Blue-pigment indigoidine synthetase gene from Streptomyces lavendulae

Description

BpsA stands for the blue-pigment indigoidine synthetase gene,encoded by a single module-type nonribosomal peptide synthetase (NRPS).It can synthesize two molecules of glutamine into one molecule of indigo.Itself is derived from Streptomyces lavendulae.

But Corynebacterium glutamicum is usually used to express bpsA for high indigo production,because it carries strong fluxes for the biosynthesis of L-glutamate, a precursor of L-glutamine.Meanwhile,C. glutamate can also heterologously express indigo synthase and has the pcpS gene,which expresses PPTase(4'-phosphopantetheinyl transferase).The PPTase is of great significance becasuse it mediates the activation of the apo-form of BpsA into its active holo-form by adding coenzyme A to the peptide carrier domain (PCP).

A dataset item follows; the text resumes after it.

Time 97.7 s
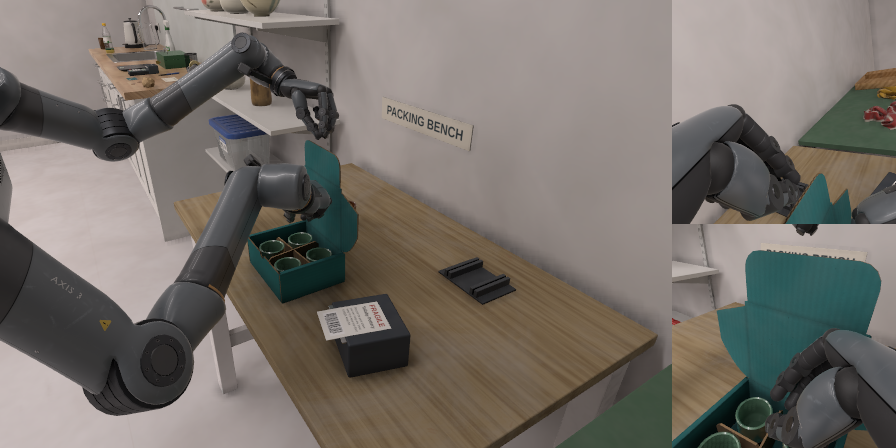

In this experiment we will optimize Komagataeibacter xylinus to express bpsA for one-step synthesis of colored fibers, and also codon optimize the bpsA coding sequence.

Experiment

Expression of indigo in Corynebacterium glutamicum

We successfully expressed bpsA in Corynebacterium glutamicum. As shown below, the right conical flask shows the fermentation results after introducing empty PEKEX2 into the C. glutamicum, whereas the left conical flask shows the fermentation results of indigo production after introducing bpsA plasmid into C.glutamicum.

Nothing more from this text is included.